This content, written by Daniel Mintz, was initially posted in Looker Blog on Jun 15, 2016. The content is subject to limited support.
Hi. My name is Daniel, and I love SQL. Ever since I first started learning how to write queries on MySQL a decade ago, I've loved the discipline that SQL imposed on me. It forced me to think through my analytic questions in a, well, structured way.
And using SQL, I could answer just about any question I could come up with. It's an immensely satisfying and empowering feeling, and it's made me better at whatever job I held. With SQL and the right data, whenever I had to make a decision I could make it better using data.
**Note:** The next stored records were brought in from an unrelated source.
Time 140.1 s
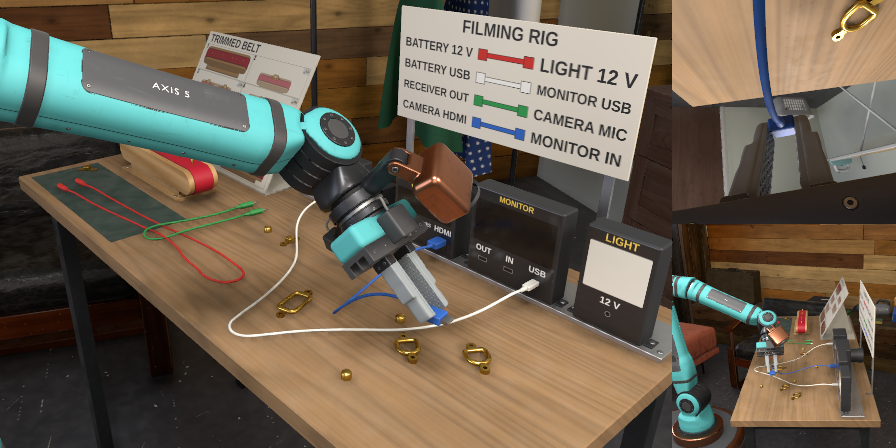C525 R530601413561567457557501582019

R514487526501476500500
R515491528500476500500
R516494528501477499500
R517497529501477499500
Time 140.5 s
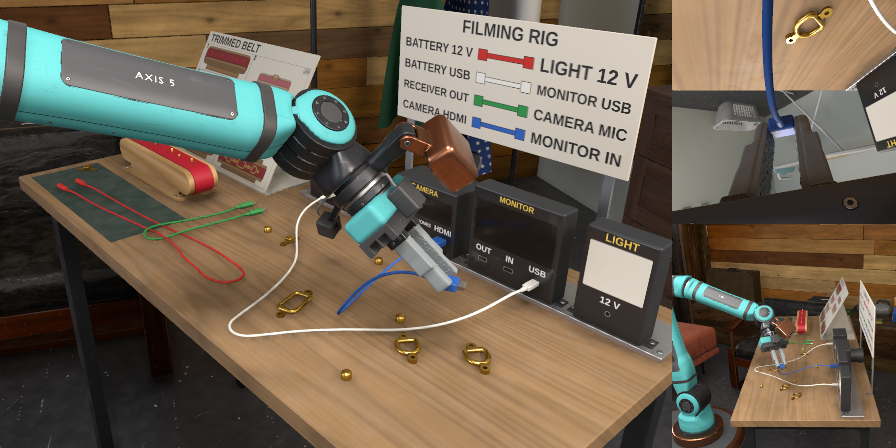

Having professed my love for SQL, I should also point out that I'm fully aware of its warts. SQL is, for all intents and purposes, a write-only language. Even when I'm looking at a query I wrote, if it's more than a couple weeks old, it's generally easier to start from scratch than try to figure out what the heck I was doing.
And collaboration is a nightmare, since making sense of others' SQL is even worse than reading my own. And that's without even getting into the lack of versioning or difficulty of organizing large amounts of code. Or even the stupid, simple stuff, like how hard it is to pivot results or do a median calculation in most dialects.
But we analysts have reconciled ourselves to SQL's drawbacks, because it's great at what it's built for: letting us quickly and directly get at the data we're looking for. Plus, it's not going anywhere. The growing popularity of NoSQL datastores notwithstanding, SQL has a 40-year track record and, along with C, runs the world.
So, when I first saw a demo of Looker three years ago, the first thing that struck me was that, unlike most analytic tools, Looker doesn't try to hide the fact that it's using SQL. The SQL that Looker generates and sends off to your database is always right there for examination. And what's more, unlike most machine-generated SQL, it's quite readable!
Naturally, I wanted to know how Looker managed that, and the answer was (and is) LookML.
Unlike some proprietary analytics languages, LookML doesn't try to reinvent the wheel. It's written by people who know and love SQL, so LookML aims to keep all the power and flexibility of SQL, but to smooth off some of its rough edges.
The result is a pleasure to use. LookML:
- breaks your SQL down into bite-sized chunks so that future-you can actually make sense of how now-you defined a particular measure or dimension.
- encourages collaboration, because others can make sense of what you wrote at a glance.
- lets you define the way tables relate to each other once, and then uses that information to construct joins properly everywhere.
- allows you to specify formatting for measures and dimensions right in the code, so you don't have to export data to Excel to format numbers as dollars or percents or decimals.
- makes it as simple to do pivots and running totals and complex case statements as it is to do sums and averages.
- ensures that no one forgets that one critical predicate that you always have to include if you want accurate results. (For me, it was always specifying that order status was
Fundamentally, LookML isn't a mess of unreadable SQL files. It's real code. Code that's organized and version-controlled and extensible.
Is there a learning curve? Sure, there is with anything worth learning. But if you already know and love SQL, LookML will feel like home. You can learn the basics in a few minutes, and in an hour you'll be using LookML to build complicated queries that would have been a huge pain to write in raw SQL.
As you get comfortable with LookML, you'll find that instead of spending time trying to find that query you saved in
untitled43.sql last month or looking up the differences between Postgres 8.x and 9.x, you'll start relying on LookML to handle that stuff so you can focus on the interesting stuff.
And that's how programming languages get better, not by throwing out the old, but by abstracting away the low-level concerns so developers can focus on building cool stuff. LookML does exactly that for SQL. It's not a replacement, it's an evolutionary step, and if you want to stop worrying about the silly stuff and focus on doing great analyses, I think it's one you'll love.